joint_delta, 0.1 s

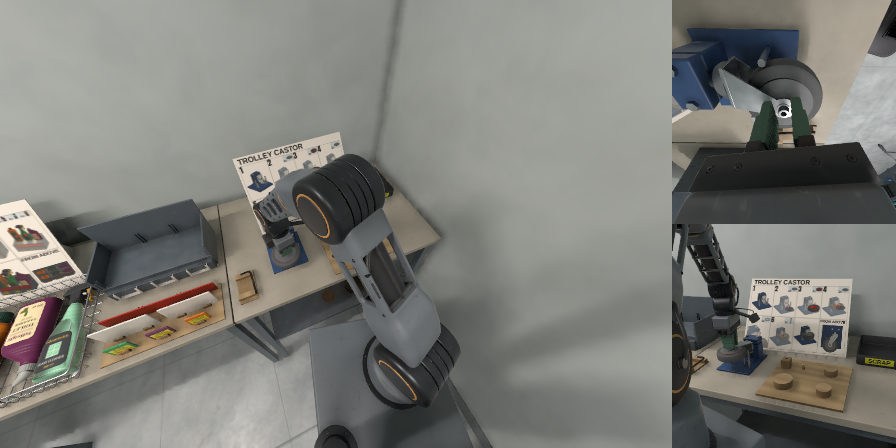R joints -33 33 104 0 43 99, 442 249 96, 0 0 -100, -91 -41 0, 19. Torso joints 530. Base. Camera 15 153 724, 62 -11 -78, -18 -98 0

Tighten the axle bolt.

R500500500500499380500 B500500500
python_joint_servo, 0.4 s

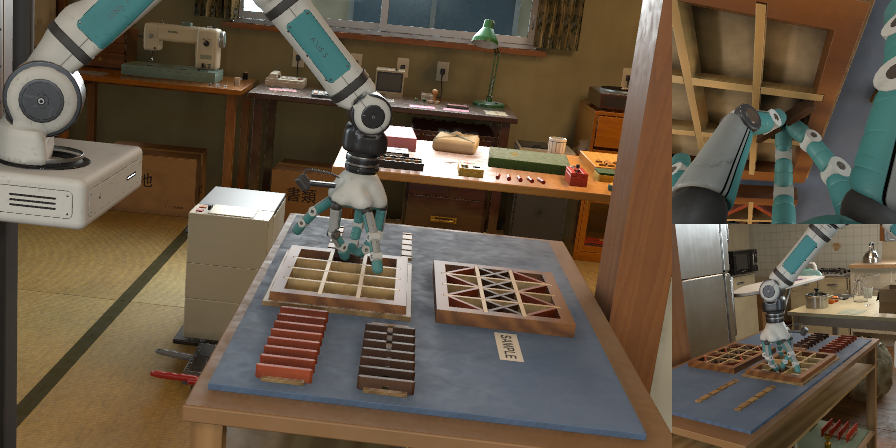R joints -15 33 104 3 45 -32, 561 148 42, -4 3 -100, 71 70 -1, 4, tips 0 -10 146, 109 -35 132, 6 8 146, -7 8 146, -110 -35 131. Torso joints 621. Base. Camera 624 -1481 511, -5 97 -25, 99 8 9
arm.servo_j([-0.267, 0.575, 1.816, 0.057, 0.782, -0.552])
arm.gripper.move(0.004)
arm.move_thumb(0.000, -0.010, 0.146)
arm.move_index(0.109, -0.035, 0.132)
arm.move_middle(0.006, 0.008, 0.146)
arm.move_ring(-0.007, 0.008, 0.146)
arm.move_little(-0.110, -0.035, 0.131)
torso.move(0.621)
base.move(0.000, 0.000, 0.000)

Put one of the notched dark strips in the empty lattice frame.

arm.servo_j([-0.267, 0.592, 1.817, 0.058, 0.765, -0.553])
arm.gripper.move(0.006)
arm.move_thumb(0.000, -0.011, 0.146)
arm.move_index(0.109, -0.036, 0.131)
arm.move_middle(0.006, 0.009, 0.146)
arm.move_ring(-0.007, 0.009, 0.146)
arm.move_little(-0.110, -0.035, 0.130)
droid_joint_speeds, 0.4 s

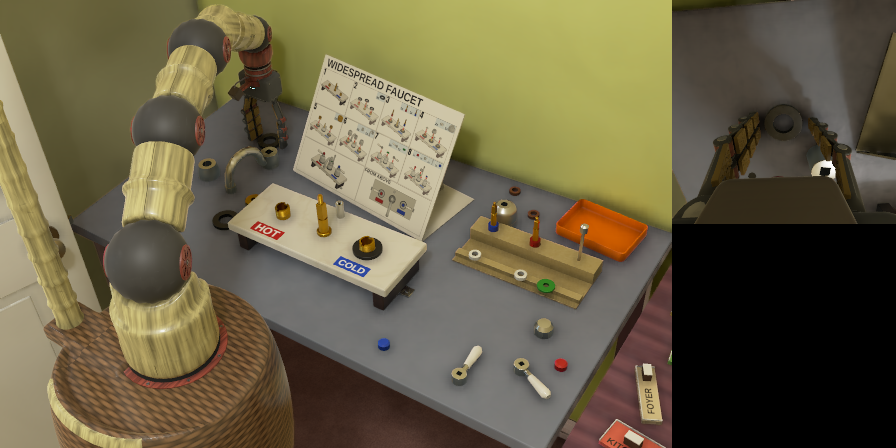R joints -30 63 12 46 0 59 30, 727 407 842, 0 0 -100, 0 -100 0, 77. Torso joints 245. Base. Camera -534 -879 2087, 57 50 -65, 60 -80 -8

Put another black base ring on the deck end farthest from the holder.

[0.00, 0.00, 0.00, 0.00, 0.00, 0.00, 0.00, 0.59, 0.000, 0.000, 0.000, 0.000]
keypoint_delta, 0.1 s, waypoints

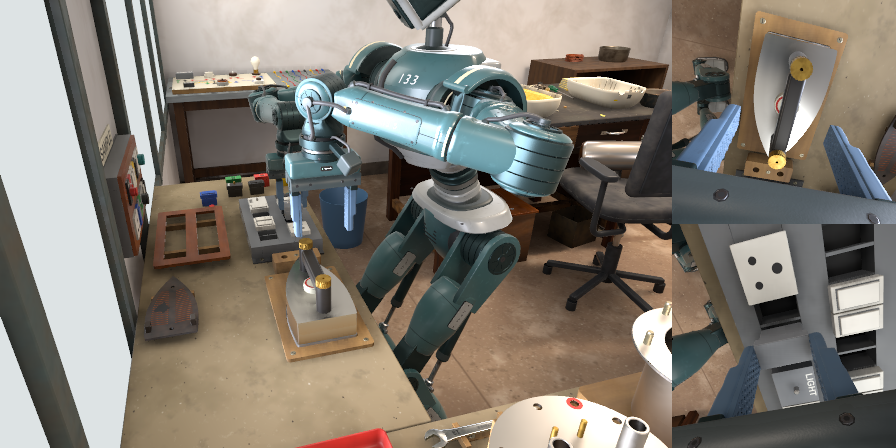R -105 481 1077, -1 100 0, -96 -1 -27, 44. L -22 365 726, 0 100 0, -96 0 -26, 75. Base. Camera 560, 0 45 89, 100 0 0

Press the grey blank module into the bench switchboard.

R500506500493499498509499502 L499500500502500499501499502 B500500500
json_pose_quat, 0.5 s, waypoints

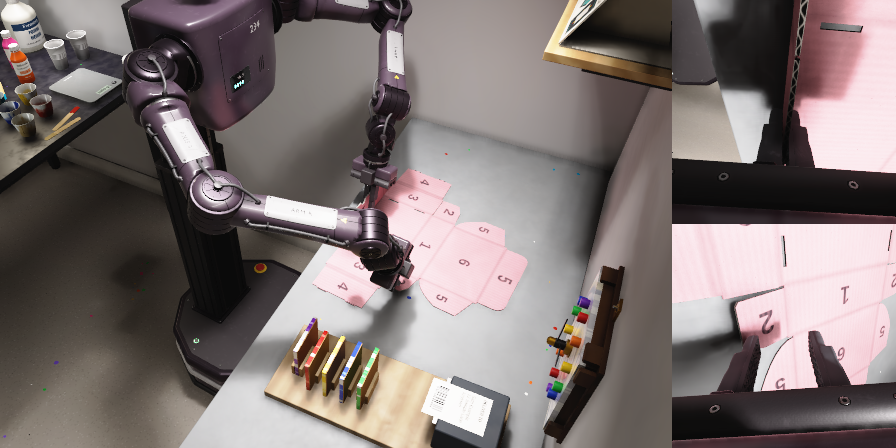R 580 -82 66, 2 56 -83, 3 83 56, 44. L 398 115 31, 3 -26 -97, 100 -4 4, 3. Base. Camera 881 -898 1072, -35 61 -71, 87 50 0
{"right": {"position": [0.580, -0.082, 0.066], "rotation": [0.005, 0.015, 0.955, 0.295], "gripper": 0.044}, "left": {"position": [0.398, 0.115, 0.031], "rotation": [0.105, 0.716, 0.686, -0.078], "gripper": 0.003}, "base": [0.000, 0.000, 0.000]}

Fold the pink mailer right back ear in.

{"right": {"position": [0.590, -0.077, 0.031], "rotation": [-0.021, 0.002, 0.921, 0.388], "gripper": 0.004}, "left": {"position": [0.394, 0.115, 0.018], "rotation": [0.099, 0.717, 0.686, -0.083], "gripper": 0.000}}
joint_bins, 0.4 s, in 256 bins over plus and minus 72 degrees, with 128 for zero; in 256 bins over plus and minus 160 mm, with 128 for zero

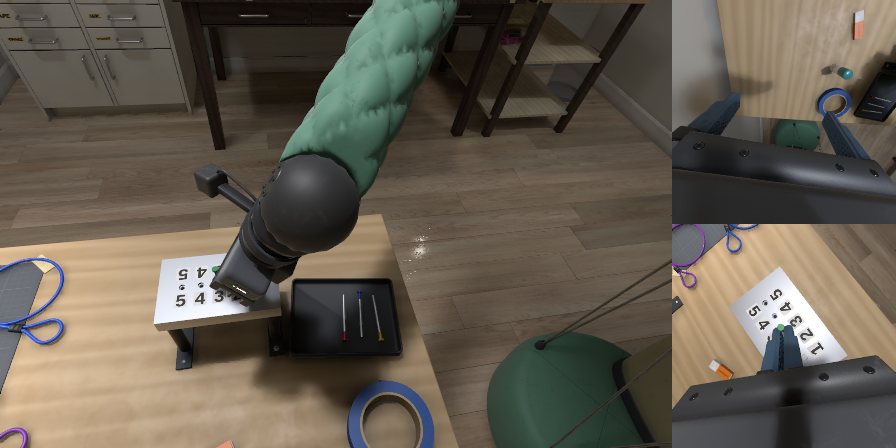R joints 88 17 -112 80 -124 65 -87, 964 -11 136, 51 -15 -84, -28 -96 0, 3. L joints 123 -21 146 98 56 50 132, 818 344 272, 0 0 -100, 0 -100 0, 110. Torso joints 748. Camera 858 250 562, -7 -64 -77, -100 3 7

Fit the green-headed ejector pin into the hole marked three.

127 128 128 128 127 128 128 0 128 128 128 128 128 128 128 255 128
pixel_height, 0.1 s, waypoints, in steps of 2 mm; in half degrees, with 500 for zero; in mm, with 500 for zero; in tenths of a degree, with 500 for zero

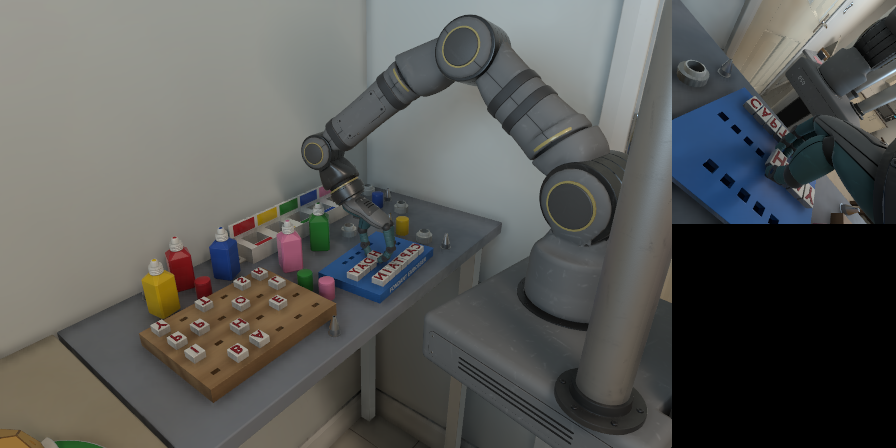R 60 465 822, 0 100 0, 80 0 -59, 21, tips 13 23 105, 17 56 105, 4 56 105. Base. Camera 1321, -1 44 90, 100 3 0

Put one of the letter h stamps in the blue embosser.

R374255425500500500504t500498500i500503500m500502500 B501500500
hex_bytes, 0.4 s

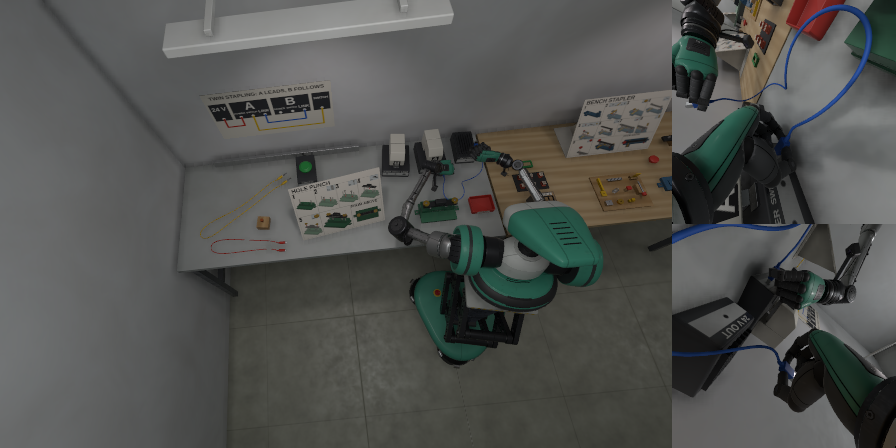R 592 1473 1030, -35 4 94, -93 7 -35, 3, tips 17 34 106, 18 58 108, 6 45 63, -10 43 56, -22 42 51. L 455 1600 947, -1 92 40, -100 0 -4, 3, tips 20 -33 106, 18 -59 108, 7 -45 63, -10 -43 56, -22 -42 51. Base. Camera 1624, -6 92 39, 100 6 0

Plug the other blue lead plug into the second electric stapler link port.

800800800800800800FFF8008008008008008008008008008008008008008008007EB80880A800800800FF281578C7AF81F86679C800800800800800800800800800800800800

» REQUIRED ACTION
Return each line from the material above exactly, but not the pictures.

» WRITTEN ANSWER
joint_delta, 0.1 s

R joints -33 33 104 0 43 99, 442 249 96, 0 0 -100, -91 -41 0, 19. Torso joints 530. Base. Camera 15 153 724, 62 -11 -78, -18 -98 0

Tighten the axle bolt.

R500500500500499380500 B500500500
python_joint_servo, 0.4 s

R joints -15 33 104 3 45 -32, 561 148 42, -4 3 -100, 71 70 -1, 4, tips 0 -10 146, 109 -35 132, 6 8 146, -7 8 146, -110 -35 131. Torso joints 621. Base. Camera 624 -1481 511, -5 97 -25, 99 8 9
arm.servo_j([-0.267, 0.575, 1.816, 0.057, 0.782, -0.552])
arm.gripper.move(0.004)
arm.move_thumb(0.000, -0.010, 0.146)
arm.move_index(0.109, -0.035, 0.132)
arm.move_middle(0.006, 0.008, 0.146)
arm.move_ring(-0.007, 0.008, 0.146)
arm.move_little(-0.110, -0.035, 0.131)
torso.move(0.621)
base.move(0.000, 0.000, 0.000)

Put one of the notched dark strips in the empty lattice frame.

arm.servo_j([-0.267, 0.592, 1.817, 0.058, 0.765, -0.553])
arm.gripper.move(0.006)
arm.move_thumb(0.000, -0.011, 0.146)
arm.move_index(0.109, -0.036, 0.131)
arm.move_middle(0.006, 0.009, 0.146)
arm.move_ring(-0.007, 0.009, 0.146)
arm.move_little(-0.110, -0.035, 0.130)
droid_joint_speeds, 0.4 s

R joints -30 63 12 46 0 59 30, 727 407 842, 0 0 -100, 0 -100 0, 77. Torso joints 245. Base. Camera -534 -879 2087, 57 50 -65, 60 -80 -8

Put another black base ring on the deck end farthest from the holder.

[0.00, 0.00, 0.00, 0.00, 0.00, 0.00, 0.00, 0.59, 0.000, 0.000, 0.000, 0.000]
keypoint_delta, 0.1 s, waypoints

R -105 481 1077, -1 100 0, -96 -1 -27, 44. L -22 365 726, 0 100 0, -96 0 -26, 75. Base. Camera 560, 0 45 89, 100 0 0

Press the grey blank module into the bench switchboard.

R500506500493499498509499502 L499500500502500499501499502 B500500500
json_pose_quat, 0.5 s, waypoints

R 580 -82 66, 2 56 -83, 3 83 56, 44. L 398 115 31, 3 -26 -97, 100 -4 4, 3. Base. Camera 881 -898 1072, -35 61 -71, 87 50 0
{"right": {"position": [0.580, -0.082, 0.066], "rotation": [0.005, 0.015, 0.955, 0.295], "gripper": 0.044}, "left": {"position": [0.398, 0.115, 0.031], "rotation": [0.105, 0.716, 0.686, -0.078], "gripper": 0.003}, "base": [0.000, 0.000, 0.000]}

Fold the pink mailer right back ear in.

{"right": {"position": [0.590, -0.077, 0.031], "rotation": [-0.021, 0.002, 0.921, 0.388], "gripper": 0.004}, "left": {"position": [0.394, 0.115, 0.018], "rotation": [0.099, 0.717, 0.686, -0.083], "gripper": 0.000}}
joint_bins, 0.4 s, in 256 bins over plus and minus 72 degrees, with 128 for zero; in 256 bins over plus and minus 160 mm, with 128 for zero

R joints 88 17 -112 80 -124 65 -87, 964 -11 136, 51 -15 -84, -28 -96 0, 3. L joints 123 -21 146 98 56 50 132, 818 344 272, 0 0 -100, 0 -100 0, 110. Torso joints 748. Camera 858 250 562, -7 -64 -77, -100 3 7

Fit the green-headed ejector pin into the hole marked three.

127 128 128 128 127 128 128 0 128 128 128 128 128 128 128 255 128
pixel_height, 0.1 s, waypoints, in steps of 2 mm; in half degrees, with 500 for zero; in mm, with 500 for zero; in tenths of a degree, with 500 for zero

R 60 465 822, 0 100 0, 80 0 -59, 21, tips 13 23 105, 17 56 105, 4 56 105. Base. Camera 1321, -1 44 90, 100 3 0

Put one of the letter h stamps in the blue embosser.

R374255425500500500504t500498500i500503500m500502500 B501500500
hex_bytes, 0.4 s

R 592 1473 1030, -35 4 94, -93 7 -35, 3, tips 17 34 106, 18 58 108, 6 45 63, -10 43 56, -22 42 51. L 455 1600 947, -1 92 40, -100 0 -4, 3, tips 20 -33 106, 18 -59 108, 7 -45 63, -10 -43 56, -22 -42 51. Base. Camera 1624, -6 92 39, 100 6 0

Plug the other blue lead plug into the second electric stapler link port.

800800800800800800FFF8008008008008008008008008008008008008008008007EB80880A800800800FF281578C7AF81F86679C800800800800800800800800800800800800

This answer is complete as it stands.